Behavioural equivalence for infinite systems — Partially decidable!
For finite-state systems non-interleaving equivalences are computationally at least as hard as interleaving equivalences. In this paper we show that when moving to infinite-state systems, this situation may change dramatically.
We compare standard language equivalence for process description languages with two generalizations based on traditional approaches capturing non-interleaving behaviour, pomsets representing global causal dependency, and locality representing spatial distribution of events.
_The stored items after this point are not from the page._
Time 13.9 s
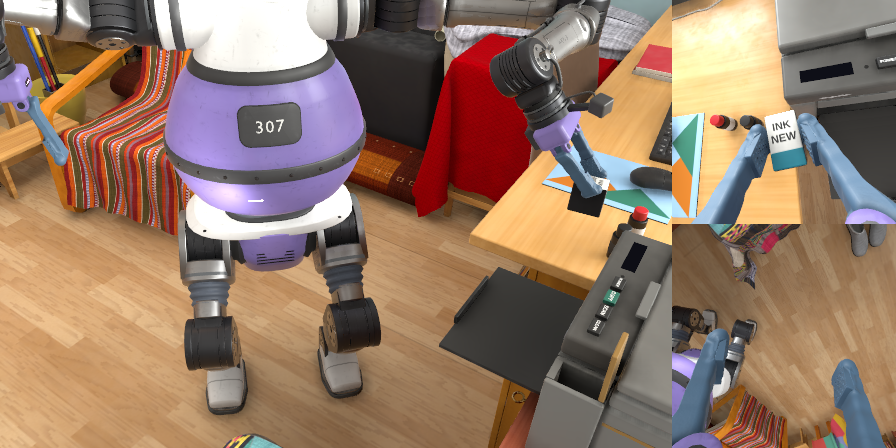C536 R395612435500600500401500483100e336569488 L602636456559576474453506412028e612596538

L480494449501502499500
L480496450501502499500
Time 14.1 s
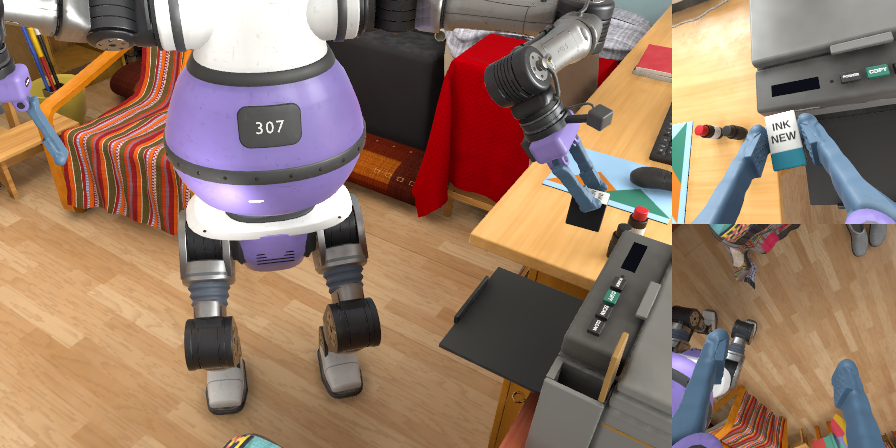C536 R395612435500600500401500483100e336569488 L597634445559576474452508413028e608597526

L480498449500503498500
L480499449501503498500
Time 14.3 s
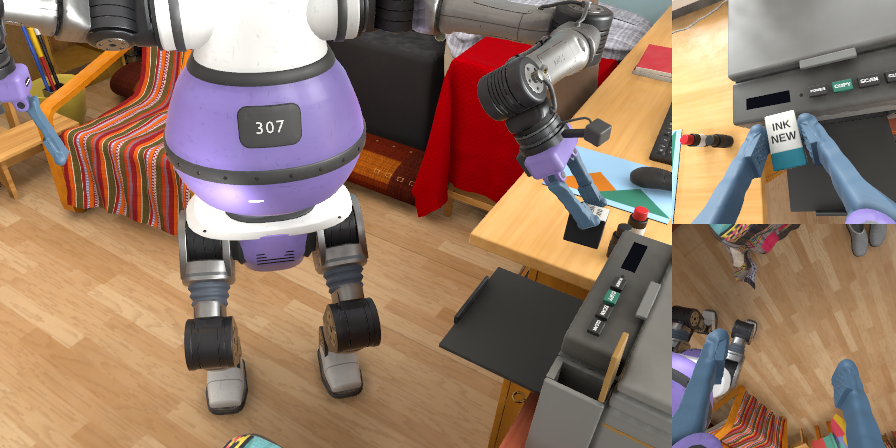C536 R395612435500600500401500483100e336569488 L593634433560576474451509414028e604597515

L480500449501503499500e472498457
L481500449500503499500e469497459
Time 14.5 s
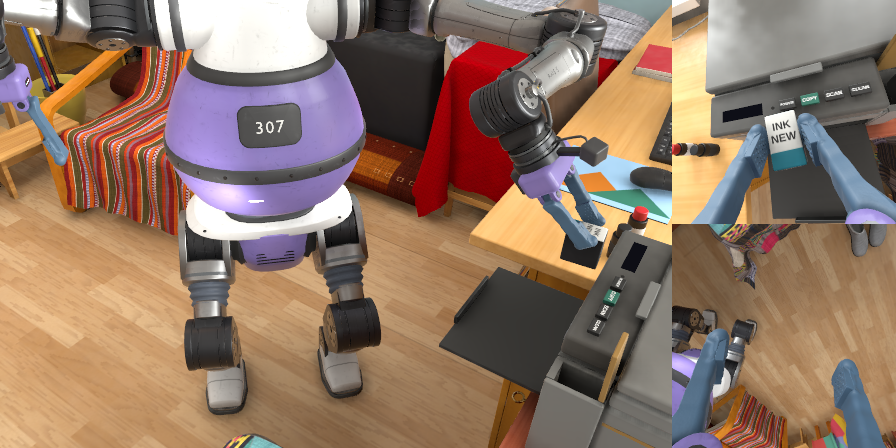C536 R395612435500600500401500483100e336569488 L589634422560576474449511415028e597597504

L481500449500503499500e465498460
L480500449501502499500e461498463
We first study equivalences on Basic Parallel Processes, BPP, a process calculus equivalent to communication free Petri nets. For this simple process language our two notions of non-interleaving equivalences agree. More interestingly, we show that they are decidable, contrasting a result of Hirshfeld that standard interleaving language equivalence is undecidable. Our result is inspired by a recent result of Esparza and Kiehn, showing the same phenomenon in the setting of model checking.
We follow up investigating to which extent the result extends to larger subsets of CCS and TCSP. We discover a significant difference between our non-interleaving equivalences. We show that for a certain non-trivial subclass of processes between BPP and TCSP, not only are the two equivalences different, but one (locality) is decidable whereas the other (pomsets) is not. The decidability result for locality is proved by a reduction to the reachability problem for Petri nets.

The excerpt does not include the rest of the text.